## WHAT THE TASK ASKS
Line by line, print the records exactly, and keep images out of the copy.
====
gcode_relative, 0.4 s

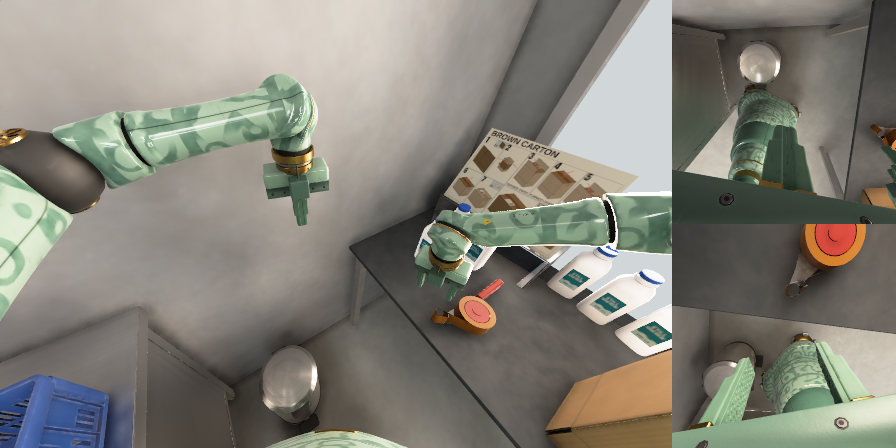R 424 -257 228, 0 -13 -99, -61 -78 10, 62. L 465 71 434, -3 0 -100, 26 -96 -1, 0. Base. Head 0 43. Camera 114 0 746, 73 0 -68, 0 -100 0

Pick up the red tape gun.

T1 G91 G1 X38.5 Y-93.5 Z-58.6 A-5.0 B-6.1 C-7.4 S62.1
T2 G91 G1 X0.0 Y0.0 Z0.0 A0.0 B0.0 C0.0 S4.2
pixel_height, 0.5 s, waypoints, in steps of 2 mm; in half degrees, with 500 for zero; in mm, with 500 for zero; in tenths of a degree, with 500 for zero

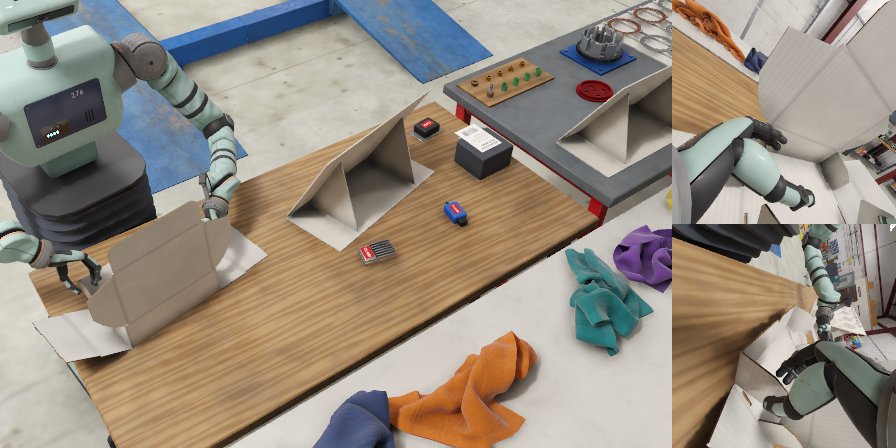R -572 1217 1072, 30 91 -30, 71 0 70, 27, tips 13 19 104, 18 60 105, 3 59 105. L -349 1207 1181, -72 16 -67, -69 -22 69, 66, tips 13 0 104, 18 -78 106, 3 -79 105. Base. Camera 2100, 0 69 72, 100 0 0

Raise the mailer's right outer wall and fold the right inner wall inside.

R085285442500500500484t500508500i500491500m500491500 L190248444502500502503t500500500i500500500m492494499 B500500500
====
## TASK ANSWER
gcode_relative, 0.4 s

R 424 -257 228, 0 -13 -99, -61 -78 10, 62. L 465 71 434, -3 0 -100, 26 -96 -1, 0. Base. Head 0 43. Camera 114 0 746, 73 0 -68, 0 -100 0

Pick up the red tape gun.

T1 G91 G1 X38.5 Y-93.5 Z-58.6 A-5.0 B-6.1 C-7.4 S62.1
T2 G91 G1 X0.0 Y0.0 Z0.0 A0.0 B0.0 C0.0 S4.2
pixel_height, 0.5 s, waypoints, in steps of 2 mm; in half degrees, with 500 for zero; in mm, with 500 for zero; in tenths of a degree, with 500 for zero

R -572 1217 1072, 30 91 -30, 71 0 70, 27, tips 13 19 104, 18 60 105, 3 59 105. L -349 1207 1181, -72 16 -67, -69 -22 69, 66, tips 13 0 104, 18 -78 106, 3 -79 105. Base. Camera 2100, 0 69 72, 100 0 0

Raise the mailer's right outer wall and fold the right inner wall inside.

R085285442500500500484t500508500i500491500m500491500 L190248444502500502503t500500500i500500500m492494499 B500500500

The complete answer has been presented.